Он не принимал Эфроса — не как режиссёра, а как символ предательства.
На каком-то вечере он вместе со Смеховым и Шаповаловым позволил себе куплеты, высмеивающие нового худрука.
Зал притих.
А Эфрос потом умер от инфаркта.
Филатов понял, что зашёл слишком далеко. Позже он покаялся, публично. Не потому что требовали, а потому что сам не смог с этим жить.
Он был резким, но не злым. И если ранил — то чаще из верности, чем из злобы.
Но чувство вины поселилось в нём навсегда.
После смерти Эфроса в театр вернулся Любимов, но уже другой — властный, холодный, расчётливый. Решил приватизировать театр, урезать труппу.
Филатов ушёл. С Ниной, с Губенко, с несколькими друзьями — создали «Содружество актёров Таганки».
Новый театр, новые стены, но те же лица и раны.
Именно тогда он написал сценарий «Сукин сын» — о театре, о людях, которых перемалывает система, о верности и предательстве.
На съёмки позвал Абдулова, Евстигнеева, Удовиченко, Маковецкого — целую россыпь звёзд.
Фильм вышел жёстким, нервным, до боли честным.
Филатов уже не играл — жил в кадре, режиссируя себя самого.
А потом — тишина.
В 1993 году инсульт.
Потом пересадка почки. Потом — снова сцена, но уже другая: камера, мягкий свет и перед ним — фотографии тех, кто ушёл.
Так родилась его программа «Чтобы помнили».
Скромная, тихая, без спецэффектов.
Он просто рассказывал о людях, которых любил и не хотел отпускать.
С каждым выпуском — будто хоронил кого-то из своих.
Филатов жил на пределе — то, что другим давалось легко, ему доставалось через боль.
Когда здоровье стало сыпаться, он продолжал работать, писать, монтировать. Не потому что не мог без славы — просто не знал, как жить без смысла.
Он ушёл в 2003-м.
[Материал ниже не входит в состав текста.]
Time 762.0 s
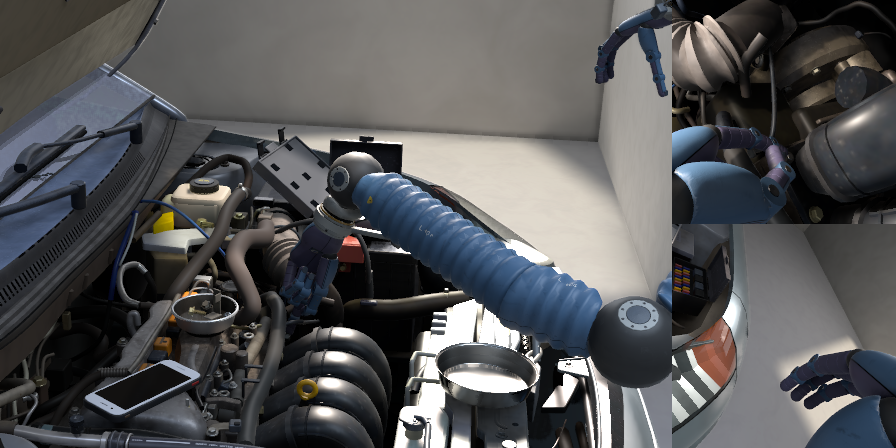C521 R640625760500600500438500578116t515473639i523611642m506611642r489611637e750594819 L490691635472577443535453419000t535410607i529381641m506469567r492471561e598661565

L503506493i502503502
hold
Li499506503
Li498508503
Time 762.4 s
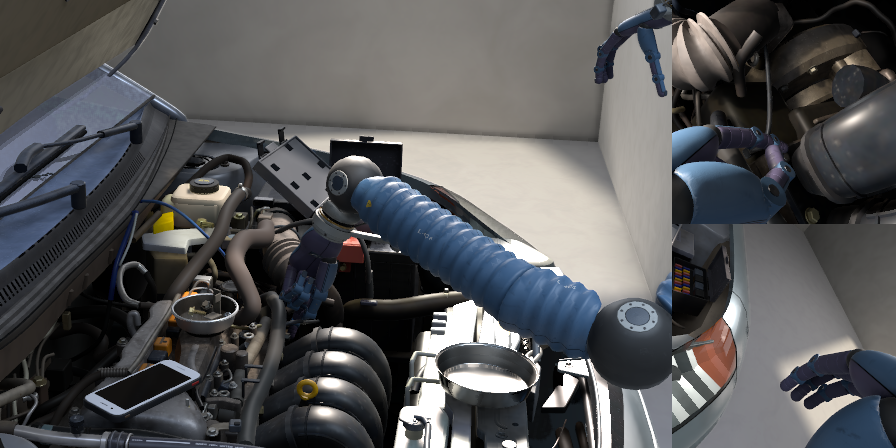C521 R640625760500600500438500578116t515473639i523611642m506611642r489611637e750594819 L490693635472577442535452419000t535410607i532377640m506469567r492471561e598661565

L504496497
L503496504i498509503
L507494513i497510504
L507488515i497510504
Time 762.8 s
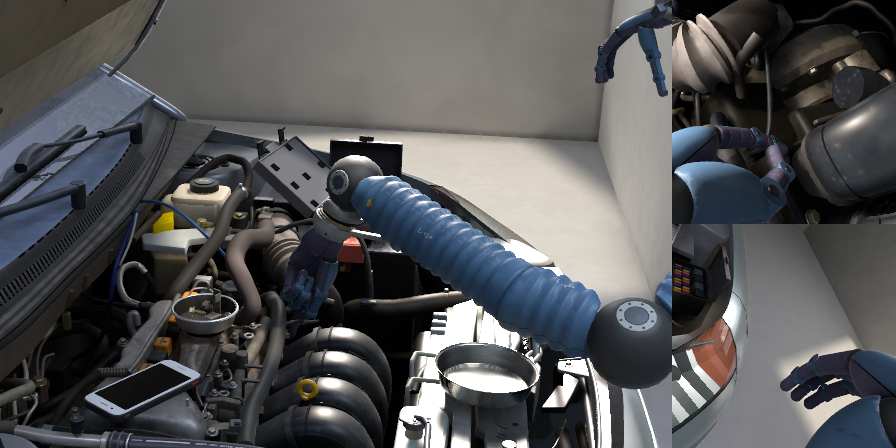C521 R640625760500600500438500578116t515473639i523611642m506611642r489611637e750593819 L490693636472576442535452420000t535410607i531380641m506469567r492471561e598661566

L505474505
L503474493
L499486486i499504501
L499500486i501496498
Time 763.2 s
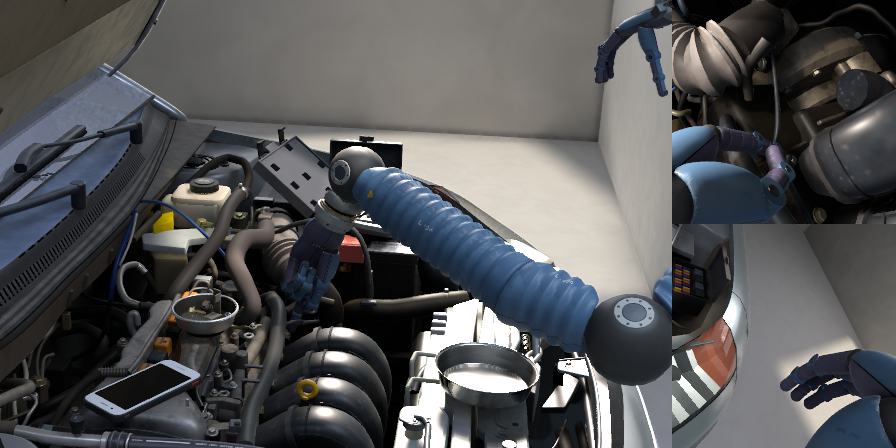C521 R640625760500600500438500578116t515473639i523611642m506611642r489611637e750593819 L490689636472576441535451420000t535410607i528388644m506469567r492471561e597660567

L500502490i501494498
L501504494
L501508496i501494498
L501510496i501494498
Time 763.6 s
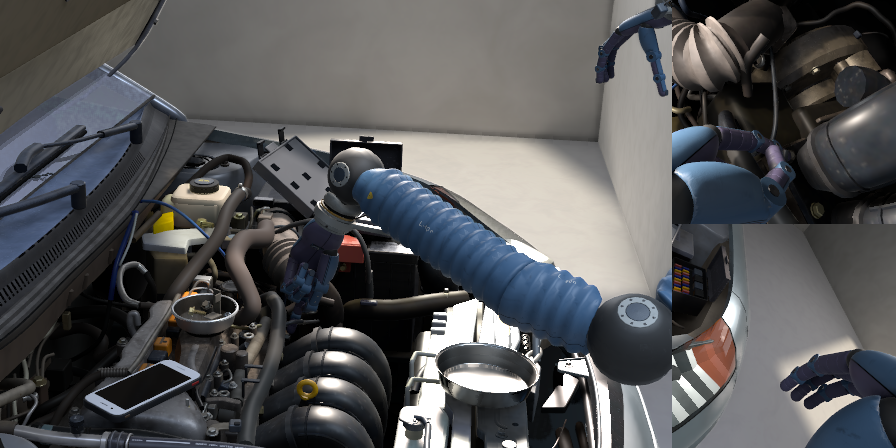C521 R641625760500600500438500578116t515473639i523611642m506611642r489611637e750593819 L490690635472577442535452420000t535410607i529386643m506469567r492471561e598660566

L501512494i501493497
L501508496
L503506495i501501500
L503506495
От пневмонии.
Нина пережила его на восемнадцать лет — и до конца говорила о нём как о главном мужчине своей жизни.
А Филатов, если бы мог, наверное, улыбнулся бы своей той самой полуулыбкой — чуть ироничной, чуть грустной.
Он всё время жил на разломе — между любовью и одиночеством, сценой и жизнью, грехом и поэзией.
И, может быть, именно поэтому — был живым до последнего вдоха.